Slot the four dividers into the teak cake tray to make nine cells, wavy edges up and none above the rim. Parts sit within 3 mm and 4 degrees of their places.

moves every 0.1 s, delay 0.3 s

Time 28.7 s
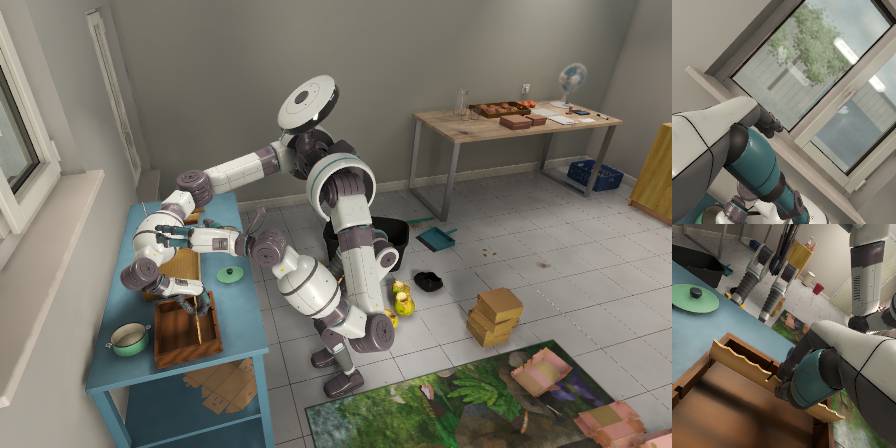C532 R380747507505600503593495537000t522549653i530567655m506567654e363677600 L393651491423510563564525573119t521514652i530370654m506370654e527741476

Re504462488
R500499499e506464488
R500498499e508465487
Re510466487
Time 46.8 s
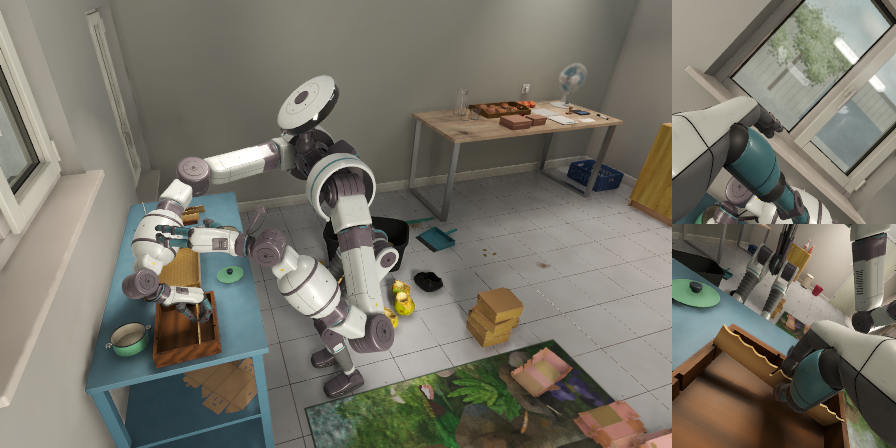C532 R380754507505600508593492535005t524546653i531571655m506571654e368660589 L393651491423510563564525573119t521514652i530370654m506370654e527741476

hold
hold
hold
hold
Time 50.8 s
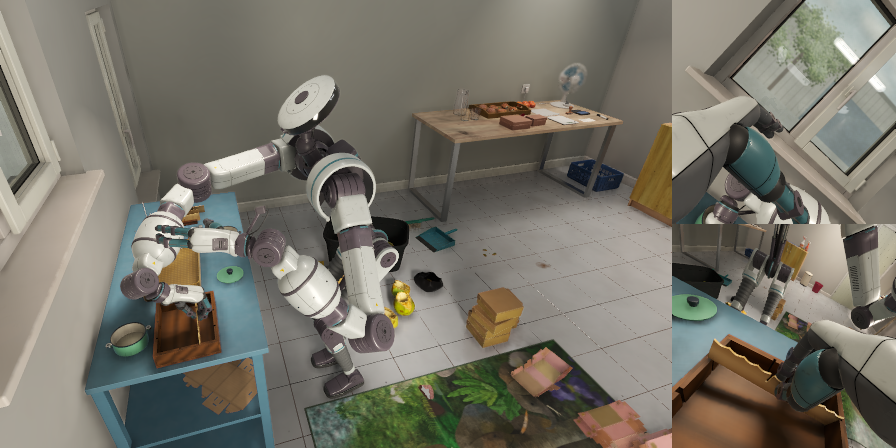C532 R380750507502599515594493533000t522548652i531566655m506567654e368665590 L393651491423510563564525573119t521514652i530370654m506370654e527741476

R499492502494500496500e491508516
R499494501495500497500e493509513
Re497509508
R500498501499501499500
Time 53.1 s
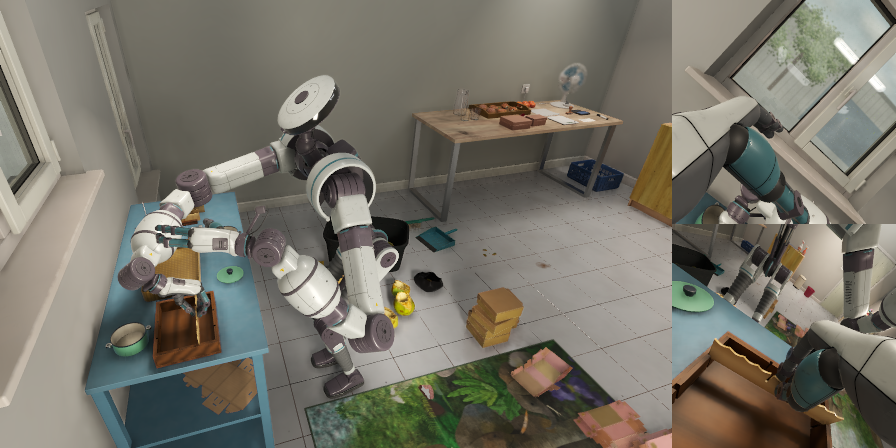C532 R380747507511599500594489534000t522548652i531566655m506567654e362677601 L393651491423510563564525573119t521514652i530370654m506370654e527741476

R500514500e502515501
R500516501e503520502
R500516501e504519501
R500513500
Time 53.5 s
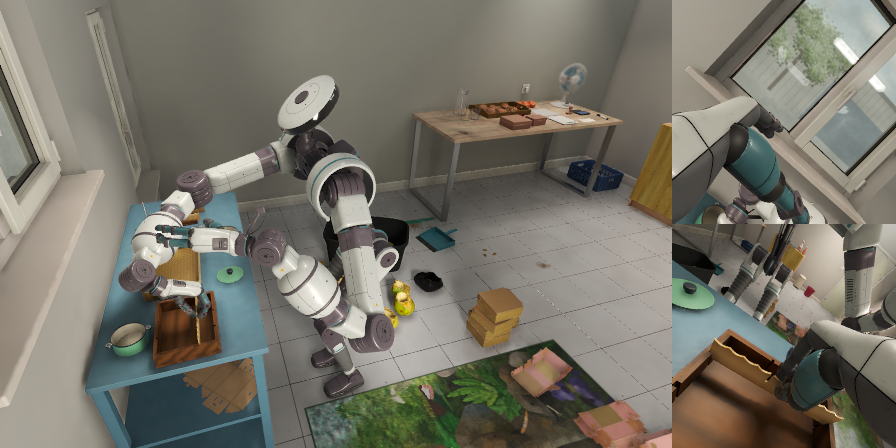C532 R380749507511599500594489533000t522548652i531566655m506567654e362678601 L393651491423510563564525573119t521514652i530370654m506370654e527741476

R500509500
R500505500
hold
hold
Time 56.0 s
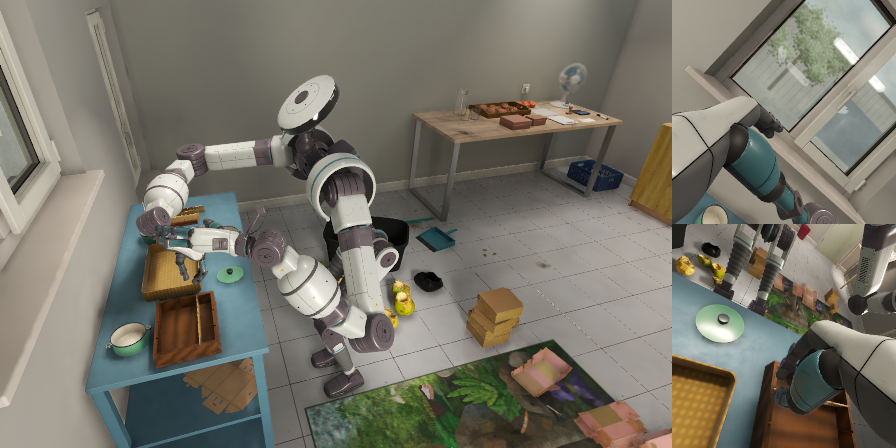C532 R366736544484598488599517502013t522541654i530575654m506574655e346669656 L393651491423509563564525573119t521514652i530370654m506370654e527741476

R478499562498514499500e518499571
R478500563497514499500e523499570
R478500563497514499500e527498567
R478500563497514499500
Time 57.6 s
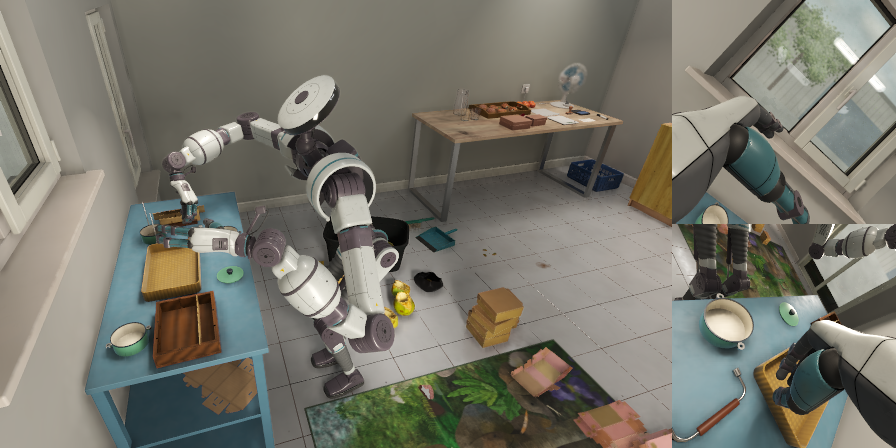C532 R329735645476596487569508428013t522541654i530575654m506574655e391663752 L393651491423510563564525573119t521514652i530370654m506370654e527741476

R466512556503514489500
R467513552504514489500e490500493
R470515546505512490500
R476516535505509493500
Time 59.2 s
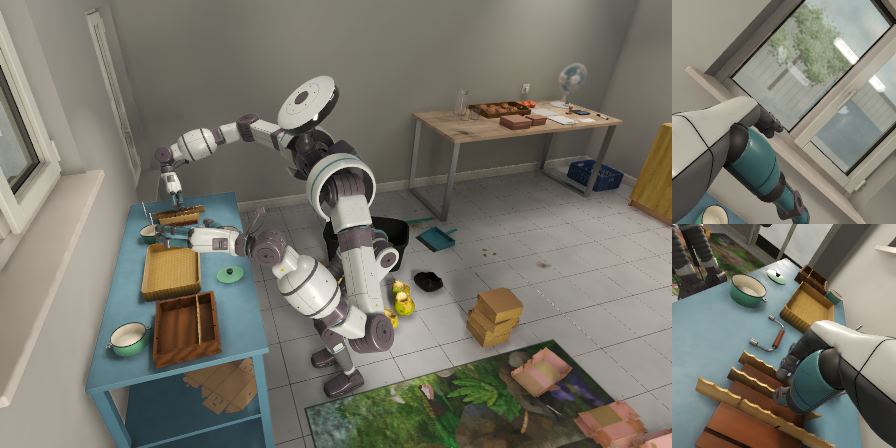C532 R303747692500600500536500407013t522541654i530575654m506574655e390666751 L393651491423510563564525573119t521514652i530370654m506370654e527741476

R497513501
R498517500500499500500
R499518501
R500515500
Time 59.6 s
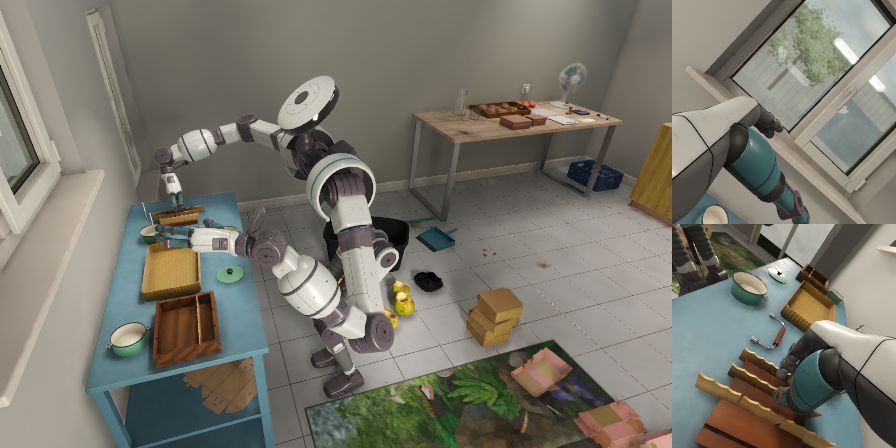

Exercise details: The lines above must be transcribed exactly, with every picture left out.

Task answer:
Slot the four dividers into the teak cake tray to make nine cells, wavy edges up and none above the rim. Parts sit within 3 mm and 4 degrees of their places.

moves every 0.1 s, delay 0.3 s

Time 28.7 s
C532 R380747507505600503593495537000t522549653i530567655m506567654e363677600 L393651491423510563564525573119t521514652i530370654m506370654e527741476

Re504462488
R500499499e506464488
R500498499e508465487
Re510466487
Time 46.8 s
C532 R380754507505600508593492535005t524546653i531571655m506571654e368660589 L393651491423510563564525573119t521514652i530370654m506370654e527741476

hold
hold
hold
hold
Time 50.8 s
C532 R380750507502599515594493533000t522548652i531566655m506567654e368665590 L393651491423510563564525573119t521514652i530370654m506370654e527741476

R499492502494500496500e491508516
R499494501495500497500e493509513
Re497509508
R500498501499501499500
Time 53.1 s
C532 R380747507511599500594489534000t522548652i531566655m506567654e362677601 L393651491423510563564525573119t521514652i530370654m506370654e527741476

R500514500e502515501
R500516501e503520502
R500516501e504519501
R500513500
Time 53.5 s
C532 R380749507511599500594489533000t522548652i531566655m506567654e362678601 L393651491423510563564525573119t521514652i530370654m506370654e527741476

R500509500
R500505500
hold
hold
Time 56.0 s
C532 R366736544484598488599517502013t522541654i530575654m506574655e346669656 L393651491423509563564525573119t521514652i530370654m506370654e527741476

R478499562498514499500e518499571
R478500563497514499500e523499570
R478500563497514499500e527498567
R478500563497514499500
Time 57.6 s
C532 R329735645476596487569508428013t522541654i530575654m506574655e391663752 L393651491423510563564525573119t521514652i530370654m506370654e527741476

R466512556503514489500
R467513552504514489500e490500493
R470515546505512490500
R476516535505509493500
Time 59.2 s
C532 R303747692500600500536500407013t522541654i530575654m506574655e390666751 L393651491423510563564525573119t521514652i530370654m506370654e527741476

R497513501
R498517500500499500500
R499518501
R500515500
Time 59.6 s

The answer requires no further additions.